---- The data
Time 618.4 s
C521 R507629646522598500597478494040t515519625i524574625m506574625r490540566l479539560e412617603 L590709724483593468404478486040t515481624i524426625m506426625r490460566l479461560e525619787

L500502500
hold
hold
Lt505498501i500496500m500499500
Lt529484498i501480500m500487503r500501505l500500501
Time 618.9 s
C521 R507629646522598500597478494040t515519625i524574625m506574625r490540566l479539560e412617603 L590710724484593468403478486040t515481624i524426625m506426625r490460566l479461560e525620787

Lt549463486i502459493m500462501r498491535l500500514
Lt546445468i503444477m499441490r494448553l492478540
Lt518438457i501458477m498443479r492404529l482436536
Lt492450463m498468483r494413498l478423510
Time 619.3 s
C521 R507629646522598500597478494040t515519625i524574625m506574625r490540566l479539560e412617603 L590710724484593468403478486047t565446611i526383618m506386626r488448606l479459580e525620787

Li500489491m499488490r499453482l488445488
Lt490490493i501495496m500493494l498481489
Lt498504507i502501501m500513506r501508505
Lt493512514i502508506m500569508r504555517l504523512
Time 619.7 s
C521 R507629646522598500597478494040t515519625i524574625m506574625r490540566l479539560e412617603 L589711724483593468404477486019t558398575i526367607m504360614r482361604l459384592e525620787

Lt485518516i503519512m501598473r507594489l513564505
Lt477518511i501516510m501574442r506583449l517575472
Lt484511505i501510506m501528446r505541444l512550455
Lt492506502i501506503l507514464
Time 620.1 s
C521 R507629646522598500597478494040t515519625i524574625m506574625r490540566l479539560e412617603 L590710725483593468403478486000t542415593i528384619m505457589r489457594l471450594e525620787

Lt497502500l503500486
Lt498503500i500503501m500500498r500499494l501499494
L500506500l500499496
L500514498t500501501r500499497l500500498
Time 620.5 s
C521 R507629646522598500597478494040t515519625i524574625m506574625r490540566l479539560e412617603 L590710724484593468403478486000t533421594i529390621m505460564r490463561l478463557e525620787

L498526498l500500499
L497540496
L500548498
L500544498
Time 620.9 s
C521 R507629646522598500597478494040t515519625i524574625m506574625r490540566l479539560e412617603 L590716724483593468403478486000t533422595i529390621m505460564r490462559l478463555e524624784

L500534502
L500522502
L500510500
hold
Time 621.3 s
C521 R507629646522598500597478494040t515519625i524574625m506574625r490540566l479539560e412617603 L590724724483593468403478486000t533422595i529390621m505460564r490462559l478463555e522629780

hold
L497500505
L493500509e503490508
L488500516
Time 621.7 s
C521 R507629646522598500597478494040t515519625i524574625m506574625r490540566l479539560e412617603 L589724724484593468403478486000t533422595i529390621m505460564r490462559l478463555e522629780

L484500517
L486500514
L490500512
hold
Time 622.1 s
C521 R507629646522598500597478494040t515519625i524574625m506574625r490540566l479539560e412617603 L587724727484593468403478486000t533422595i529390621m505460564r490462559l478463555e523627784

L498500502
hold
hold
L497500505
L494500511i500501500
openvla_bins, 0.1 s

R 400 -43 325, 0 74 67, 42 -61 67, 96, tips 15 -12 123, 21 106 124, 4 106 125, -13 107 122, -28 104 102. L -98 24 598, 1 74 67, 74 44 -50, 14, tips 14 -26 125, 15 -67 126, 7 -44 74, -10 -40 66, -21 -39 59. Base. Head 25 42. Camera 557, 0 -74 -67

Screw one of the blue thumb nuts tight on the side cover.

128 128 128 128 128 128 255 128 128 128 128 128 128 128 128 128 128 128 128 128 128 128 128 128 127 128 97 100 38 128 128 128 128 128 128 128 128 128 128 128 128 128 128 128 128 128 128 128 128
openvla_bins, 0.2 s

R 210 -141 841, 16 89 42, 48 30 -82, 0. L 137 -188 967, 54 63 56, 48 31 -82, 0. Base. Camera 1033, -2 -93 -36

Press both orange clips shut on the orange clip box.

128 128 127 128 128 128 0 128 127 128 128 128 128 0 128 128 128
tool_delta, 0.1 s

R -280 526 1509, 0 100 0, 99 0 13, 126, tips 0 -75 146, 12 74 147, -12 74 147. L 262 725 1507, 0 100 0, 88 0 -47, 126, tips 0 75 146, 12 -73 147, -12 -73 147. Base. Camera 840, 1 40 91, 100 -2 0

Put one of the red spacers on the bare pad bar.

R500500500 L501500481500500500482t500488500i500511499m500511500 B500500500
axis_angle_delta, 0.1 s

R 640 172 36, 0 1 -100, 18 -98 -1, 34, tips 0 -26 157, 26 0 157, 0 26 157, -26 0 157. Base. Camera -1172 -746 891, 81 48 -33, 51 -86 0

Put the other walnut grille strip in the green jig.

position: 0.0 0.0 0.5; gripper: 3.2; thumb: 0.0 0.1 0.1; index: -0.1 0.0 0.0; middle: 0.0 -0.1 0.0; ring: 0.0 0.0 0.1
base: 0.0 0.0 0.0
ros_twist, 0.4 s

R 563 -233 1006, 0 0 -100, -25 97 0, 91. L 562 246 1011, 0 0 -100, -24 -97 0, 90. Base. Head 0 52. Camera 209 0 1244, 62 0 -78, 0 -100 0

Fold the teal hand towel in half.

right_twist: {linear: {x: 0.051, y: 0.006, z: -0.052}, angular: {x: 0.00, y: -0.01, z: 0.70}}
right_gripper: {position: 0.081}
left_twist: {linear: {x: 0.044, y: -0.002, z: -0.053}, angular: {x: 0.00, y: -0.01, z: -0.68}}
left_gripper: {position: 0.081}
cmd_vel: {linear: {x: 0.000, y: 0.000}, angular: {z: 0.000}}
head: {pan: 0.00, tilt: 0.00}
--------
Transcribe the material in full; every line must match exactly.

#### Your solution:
Time 618.4 s
C521 R507629646522598500597478494040t515519625i524574625m506574625r490540566l479539560e412617603 L590709724483593468404478486040t515481624i524426625m506426625r490460566l479461560e525619787

L500502500
hold
hold
Lt505498501i500496500m500499500
Lt529484498i501480500m500487503r500501505l500500501
Time 618.9 s
C521 R507629646522598500597478494040t515519625i524574625m506574625r490540566l479539560e412617603 L590710724484593468403478486040t515481624i524426625m506426625r490460566l479461560e525620787

Lt549463486i502459493m500462501r498491535l500500514
Lt546445468i503444477m499441490r494448553l492478540
Lt518438457i501458477m498443479r492404529l482436536
Lt492450463m498468483r494413498l478423510
Time 619.3 s
C521 R507629646522598500597478494040t515519625i524574625m506574625r490540566l479539560e412617603 L590710724484593468403478486047t565446611i526383618m506386626r488448606l479459580e525620787

Li500489491m499488490r499453482l488445488
Lt490490493i501495496m500493494l498481489
Lt498504507i502501501m500513506r501508505
Lt493512514i502508506m500569508r504555517l504523512
Time 619.7 s
C521 R507629646522598500597478494040t515519625i524574625m506574625r490540566l479539560e412617603 L589711724483593468404477486019t558398575i526367607m504360614r482361604l459384592e525620787

Lt485518516i503519512m501598473r507594489l513564505
Lt477518511i501516510m501574442r506583449l517575472
Lt484511505i501510506m501528446r505541444l512550455
Lt492506502i501506503l507514464
Time 620.1 s
C521 R507629646522598500597478494040t515519625i524574625m506574625r490540566l479539560e412617603 L590710725483593468403478486000t542415593i528384619m505457589r489457594l471450594e525620787

Lt497502500l503500486
Lt498503500i500503501m500500498r500499494l501499494
L500506500l500499496
L500514498t500501501r500499497l500500498
Time 620.5 s
C521 R507629646522598500597478494040t515519625i524574625m506574625r490540566l479539560e412617603 L590710724484593468403478486000t533421594i529390621m505460564r490463561l478463557e525620787

L498526498l500500499
L497540496
L500548498
L500544498
Time 620.9 s
C521 R507629646522598500597478494040t515519625i524574625m506574625r490540566l479539560e412617603 L590716724483593468403478486000t533422595i529390621m505460564r490462559l478463555e524624784

L500534502
L500522502
L500510500
hold
Time 621.3 s
C521 R507629646522598500597478494040t515519625i524574625m506574625r490540566l479539560e412617603 L590724724483593468403478486000t533422595i529390621m505460564r490462559l478463555e522629780

hold
L497500505
L493500509e503490508
L488500516
Time 621.7 s
C521 R507629646522598500597478494040t515519625i524574625m506574625r490540566l479539560e412617603 L589724724484593468403478486000t533422595i529390621m505460564r490462559l478463555e522629780

L484500517
L486500514
L490500512
hold
Time 622.1 s
C521 R507629646522598500597478494040t515519625i524574625m506574625r490540566l479539560e412617603 L587724727484593468403478486000t533422595i529390621m505460564r490462559l478463555e523627784

L498500502
hold
hold
L497500505
L494500511i500501500
openvla_bins, 0.1 s

R 400 -43 325, 0 74 67, 42 -61 67, 96, tips 15 -12 123, 21 106 124, 4 106 125, -13 107 122, -28 104 102. L -98 24 598, 1 74 67, 74 44 -50, 14, tips 14 -26 125, 15 -67 126, 7 -44 74, -10 -40 66, -21 -39 59. Base. Head 25 42. Camera 557, 0 -74 -67

Screw one of the blue thumb nuts tight on the side cover.

128 128 128 128 128 128 255 128 128 128 128 128 128 128 128 128 128 128 128 128 128 128 128 128 127 128 97 100 38 128 128 128 128 128 128 128 128 128 128 128 128 128 128 128 128 128 128 128 128
openvla_bins, 0.2 s

R 210 -141 841, 16 89 42, 48 30 -82, 0. L 137 -188 967, 54 63 56, 48 31 -82, 0. Base. Camera 1033, -2 -93 -36

Press both orange clips shut on the orange clip box.

128 128 127 128 128 128 0 128 127 128 128 128 128 0 128 128 128
tool_delta, 0.1 s

R -280 526 1509, 0 100 0, 99 0 13, 126, tips 0 -75 146, 12 74 147, -12 74 147. L 262 725 1507, 0 100 0, 88 0 -47, 126, tips 0 75 146, 12 -73 147, -12 -73 147. Base. Camera 840, 1 40 91, 100 -2 0

Put one of the red spacers on the bare pad bar.

R500500500 L501500481500500500482t500488500i500511499m500511500 B500500500
axis_angle_delta, 0.1 s

R 640 172 36, 0 1 -100, 18 -98 -1, 34, tips 0 -26 157, 26 0 157, 0 26 157, -26 0 157. Base. Camera -1172 -746 891, 81 48 -33, 51 -86 0

Put the other walnut grille strip in the green jig.

position: 0.0 0.0 0.5; gripper: 3.2; thumb: 0.0 0.1 0.1; index: -0.1 0.0 0.0; middle: 0.0 -0.1 0.0; ring: 0.0 0.0 0.1
base: 0.0 0.0 0.0
ros_twist, 0.4 s

R 563 -233 1006, 0 0 -100, -25 97 0, 91. L 562 246 1011, 0 0 -100, -24 -97 0, 90. Base. Head 0 52. Camera 209 0 1244, 62 0 -78, 0 -100 0

Fold the teal hand towel in half.

right_twist: {linear: {x: 0.051, y: 0.006, z: -0.052}, angular: {x: 0.00, y: -0.01, z: 0.70}}
right_gripper: {position: 0.081}
left_twist: {linear: {x: 0.044, y: -0.002, z: -0.053}, angular: {x: 0.00, y: -0.01, z: -0.68}}
left_gripper: {position: 0.081}
cmd_vel: {linear: {x: 0.000, y: 0.000}, angular: {z: 0.000}}
head: {pan: 0.00, tilt: 0.00}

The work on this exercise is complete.